2. Click Recipe, Click Recipe Manager. Find “Dinner menu for Child’s party” and make sure that the yellow arrow is to the left of the name. Click Edit. The menu will open.
3. Look at the pricing field – your company requires catering events to have a 25% food cost and set the price of the menu based on that amount. Use the dial up and down buttons to find the menu price.
It is ____________________ and if you serve 200 people, you will make ________
4. Now, the original plan was to serve 200 people. You have a memo on your desk that the group leaders called, and their estimate is now 300 people. Change the recipes to reflect this. To do this, click the ingredient tab, then click the convert button  at the bottom and change the number of servings.
Now, with the same menu price, serving 300 people, you will make __________ . This is how much more than when you served 200 people? ___________________
 

  • As you are looking at this second set of numbers, your executive chef calls. He just received a call from one of your suppliers that the hard crusty rolls are going to have a 15% per unit price hike.

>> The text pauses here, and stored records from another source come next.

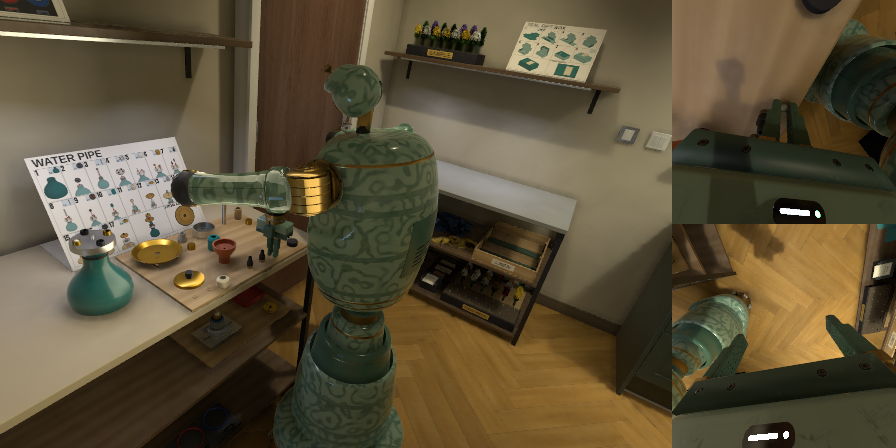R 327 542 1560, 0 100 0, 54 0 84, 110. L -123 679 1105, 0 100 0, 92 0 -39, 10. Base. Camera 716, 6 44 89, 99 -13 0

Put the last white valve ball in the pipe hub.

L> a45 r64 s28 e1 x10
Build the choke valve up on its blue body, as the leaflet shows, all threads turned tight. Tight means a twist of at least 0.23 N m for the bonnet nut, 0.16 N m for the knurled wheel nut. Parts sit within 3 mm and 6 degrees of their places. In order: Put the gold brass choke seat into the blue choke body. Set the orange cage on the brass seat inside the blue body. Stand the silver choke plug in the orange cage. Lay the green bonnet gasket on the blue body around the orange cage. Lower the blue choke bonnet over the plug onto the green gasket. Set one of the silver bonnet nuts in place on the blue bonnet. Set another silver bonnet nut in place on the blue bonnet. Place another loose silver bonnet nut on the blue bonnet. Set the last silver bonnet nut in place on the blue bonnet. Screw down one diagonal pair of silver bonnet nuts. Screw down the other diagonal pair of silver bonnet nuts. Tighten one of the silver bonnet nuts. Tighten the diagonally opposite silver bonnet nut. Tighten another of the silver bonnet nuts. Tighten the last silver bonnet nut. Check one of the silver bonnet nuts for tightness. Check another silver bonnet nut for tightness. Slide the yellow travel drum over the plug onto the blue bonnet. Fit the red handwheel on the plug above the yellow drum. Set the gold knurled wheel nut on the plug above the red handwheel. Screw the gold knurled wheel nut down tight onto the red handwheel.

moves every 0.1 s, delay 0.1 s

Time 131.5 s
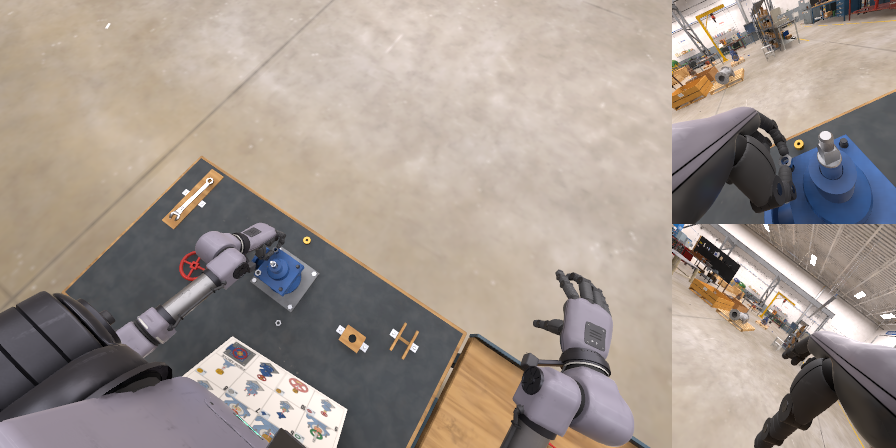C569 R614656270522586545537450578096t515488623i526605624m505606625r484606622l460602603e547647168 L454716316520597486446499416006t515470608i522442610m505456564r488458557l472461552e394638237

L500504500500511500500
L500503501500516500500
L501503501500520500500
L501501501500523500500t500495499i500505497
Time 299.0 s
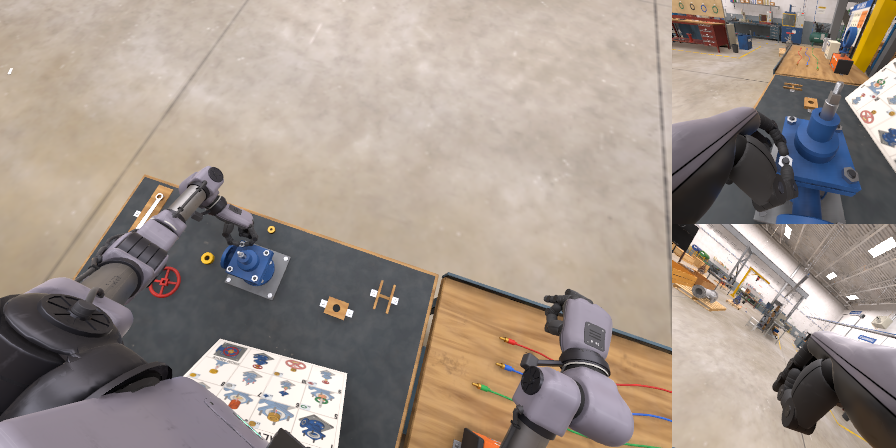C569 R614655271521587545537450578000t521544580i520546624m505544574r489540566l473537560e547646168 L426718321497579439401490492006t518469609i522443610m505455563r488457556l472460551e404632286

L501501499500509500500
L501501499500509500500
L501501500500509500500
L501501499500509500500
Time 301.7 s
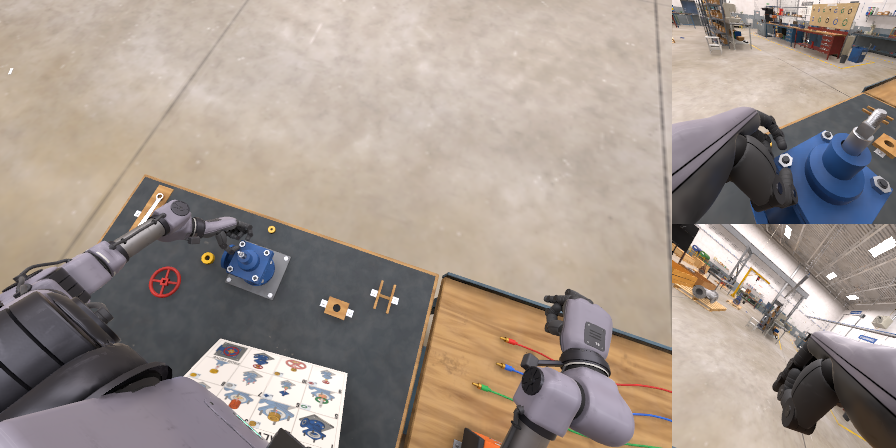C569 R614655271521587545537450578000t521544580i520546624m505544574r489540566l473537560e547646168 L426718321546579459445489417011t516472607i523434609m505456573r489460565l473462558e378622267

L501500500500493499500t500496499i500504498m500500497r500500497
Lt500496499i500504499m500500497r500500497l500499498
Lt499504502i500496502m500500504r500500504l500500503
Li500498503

6. Click the Ingredient Tab. On the far right side is the Recipe Tree. Right Click Rolls. Click Recost Item. Another popup will appear. Type in the new unit price for the rolls. Hit enter.
The new unit cost is _______________
The new case price is ______________
What happened to your food cost percentage? What is it now? __________________
Change the menu price again, to meet the 25% minimum. What is your new menu price? _____________________________

Questions for the class
  • When the price of rolls increased, what happened to the profitability?
  • What would happen if the food cost percentage decreased to 20%? How would this affect your profitability?
  • If the price of rolls went up, and you cannot change the menu price, how many more would you have to sell to make the same amount of profit?

Conclusion

This class was designed to show student how menu pricing and food cost influence the contribution margins for a menu item.

Assessment Questions

  • Why is the Contribution Margin so important?
  • Why are accurate food cost calculations so important?
  • How do you determine a Target food cost Calculation?

Assessment Answers

  • Because it is the per menu item profit. Labor and other fixed costs need to be subtracted from the Contribution Margin before a final profit can be determined.
  • If they are not accurate, then the Contribution Margin will be off as well.
  • Target Food Cost is determined by many different factors including desired profit levels, local cost structures, and chain or corporate policies.